All Products
Search
Document Center

Function Compute:Build a text-to-image service with ComfyUI and SD/FLUX using Function Compute

Last Updated:Sep 05, 2025

This topic describes how to quickly build a text-to-image service using a ComfyUI + SD/FLUX image and the GPU function feature of Function Compute.

Solution overview

You can quickly build a text-to-image service with Alibaba Cloud Function Compute in two steps:

  1. Choose a public image, or build and push a custom image.

    You can either use a public ComfyUI + SD/FLUX image or build a custom image and push it to an image repository in Alibaba Cloud Container Registry.

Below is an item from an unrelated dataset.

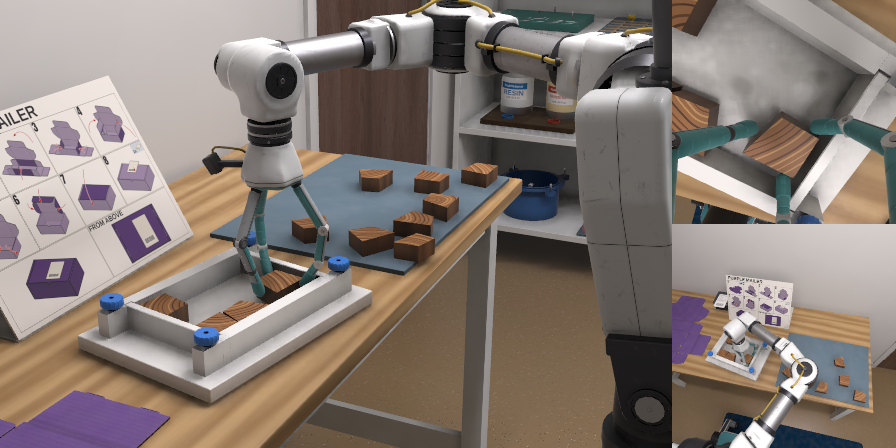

  2. Create a GPU function.

    Create a GPU function in Alibaba Cloud Function Compute based on the image. After the function is created, the system provides a domain name that serves as the endpoint for your text-to-image service.

After you complete these steps, your text-to-image service is deployed. Users can access the service over the internet or an internal network. To access the function from a browser, you must configure a custom domain name for the function.

Step 1: Build a text-to-image service using Alibaba Cloud Function Compute

Image building and acceleration

Public image: You can use an existing public ComfyUI + SD/FLUX image for a quick and easy setup.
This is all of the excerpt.